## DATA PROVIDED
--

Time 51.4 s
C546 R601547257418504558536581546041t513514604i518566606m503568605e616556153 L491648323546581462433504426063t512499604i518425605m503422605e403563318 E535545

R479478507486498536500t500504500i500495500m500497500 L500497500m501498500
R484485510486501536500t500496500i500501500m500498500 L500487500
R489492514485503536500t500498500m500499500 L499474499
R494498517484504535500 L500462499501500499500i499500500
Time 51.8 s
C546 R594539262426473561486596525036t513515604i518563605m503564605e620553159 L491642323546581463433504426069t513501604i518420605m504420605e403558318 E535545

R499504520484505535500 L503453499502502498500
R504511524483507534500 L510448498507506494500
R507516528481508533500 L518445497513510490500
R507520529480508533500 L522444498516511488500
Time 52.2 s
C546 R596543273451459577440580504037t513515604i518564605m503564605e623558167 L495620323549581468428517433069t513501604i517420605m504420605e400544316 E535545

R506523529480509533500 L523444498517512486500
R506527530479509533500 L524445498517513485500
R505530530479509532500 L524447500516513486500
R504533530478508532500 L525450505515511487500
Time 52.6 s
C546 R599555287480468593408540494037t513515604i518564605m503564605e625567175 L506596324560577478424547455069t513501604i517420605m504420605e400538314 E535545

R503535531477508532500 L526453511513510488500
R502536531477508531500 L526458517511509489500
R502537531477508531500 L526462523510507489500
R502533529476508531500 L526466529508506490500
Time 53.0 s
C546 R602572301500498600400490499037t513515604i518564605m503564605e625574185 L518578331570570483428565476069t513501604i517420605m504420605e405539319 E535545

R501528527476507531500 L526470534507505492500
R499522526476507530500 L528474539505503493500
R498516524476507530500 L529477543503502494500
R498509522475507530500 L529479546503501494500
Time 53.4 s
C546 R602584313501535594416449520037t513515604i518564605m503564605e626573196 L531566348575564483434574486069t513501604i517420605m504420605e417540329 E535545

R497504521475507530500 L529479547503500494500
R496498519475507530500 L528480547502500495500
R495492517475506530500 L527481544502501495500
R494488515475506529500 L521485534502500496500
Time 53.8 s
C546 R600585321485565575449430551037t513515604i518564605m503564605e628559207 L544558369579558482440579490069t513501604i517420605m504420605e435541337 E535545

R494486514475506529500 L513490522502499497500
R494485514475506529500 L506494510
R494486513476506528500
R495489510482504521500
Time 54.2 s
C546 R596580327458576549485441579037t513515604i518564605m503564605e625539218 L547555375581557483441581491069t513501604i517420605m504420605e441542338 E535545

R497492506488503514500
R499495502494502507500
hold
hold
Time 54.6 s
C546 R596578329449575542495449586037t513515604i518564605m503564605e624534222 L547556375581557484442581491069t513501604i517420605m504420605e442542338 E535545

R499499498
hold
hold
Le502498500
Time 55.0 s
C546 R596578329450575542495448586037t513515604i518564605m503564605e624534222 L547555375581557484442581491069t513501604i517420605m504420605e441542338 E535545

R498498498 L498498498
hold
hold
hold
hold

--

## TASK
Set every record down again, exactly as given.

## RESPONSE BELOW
Time 51.4 s
C546 R601547257418504558536581546041t513514604i518566606m503568605e616556153 L491648323546581462433504426063t512499604i518425605m503422605e403563318 E535545

R479478507486498536500t500504500i500495500m500497500 L500497500m501498500
R484485510486501536500t500496500i500501500m500498500 L500487500
R489492514485503536500t500498500m500499500 L499474499
R494498517484504535500 L500462499501500499500i499500500
Time 51.8 s
C546 R594539262426473561486596525036t513515604i518563605m503564605e620553159 L491642323546581463433504426069t513501604i518420605m504420605e403558318 E535545

R499504520484505535500 L503453499502502498500
R504511524483507534500 L510448498507506494500
R507516528481508533500 L518445497513510490500
R507520529480508533500 L522444498516511488500
Time 52.2 s
C546 R596543273451459577440580504037t513515604i518564605m503564605e623558167 L495620323549581468428517433069t513501604i517420605m504420605e400544316 E535545

R506523529480509533500 L523444498517512486500
R506527530479509533500 L524445498517513485500
R505530530479509532500 L524447500516513486500
R504533530478508532500 L525450505515511487500
Time 52.6 s
C546 R599555287480468593408540494037t513515604i518564605m503564605e625567175 L506596324560577478424547455069t513501604i517420605m504420605e400538314 E535545

R503535531477508532500 L526453511513510488500
R502536531477508531500 L526458517511509489500
R502537531477508531500 L526462523510507489500
R502533529476508531500 L526466529508506490500
Time 53.0 s
C546 R602572301500498600400490499037t513515604i518564605m503564605e625574185 L518578331570570483428565476069t513501604i517420605m504420605e405539319 E535545

R501528527476507531500 L526470534507505492500
R499522526476507530500 L528474539505503493500
R498516524476507530500 L529477543503502494500
R498509522475507530500 L529479546503501494500
Time 53.4 s
C546 R602584313501535594416449520037t513515604i518564605m503564605e626573196 L531566348575564483434574486069t513501604i517420605m504420605e417540329 E535545

R497504521475507530500 L529479547503500494500
R496498519475507530500 L528480547502500495500
R495492517475506530500 L527481544502501495500
R494488515475506529500 L521485534502500496500
Time 53.8 s
C546 R600585321485565575449430551037t513515604i518564605m503564605e628559207 L544558369579558482440579490069t513501604i517420605m504420605e435541337 E535545

R494486514475506529500 L513490522502499497500
R494485514475506529500 L506494510
R494486513476506528500
R495489510482504521500
Time 54.2 s
C546 R596580327458576549485441579037t513515604i518564605m503564605e625539218 L547555375581557483441581491069t513501604i517420605m504420605e441542338 E535545

R497492506488503514500
R499495502494502507500
hold
hold
Time 54.6 s
C546 R596578329449575542495449586037t513515604i518564605m503564605e624534222 L547556375581557484442581491069t513501604i517420605m504420605e442542338 E535545

R499499498
hold
hold
Le502498500
Time 55.0 s
C546 R596578329450575542495448586037t513515604i518564605m503564605e624534222 L547555375581557484442581491069t513501604i517420605m504420605e441542338 E535545

R498498498 L498498498
hold
hold
hold
hold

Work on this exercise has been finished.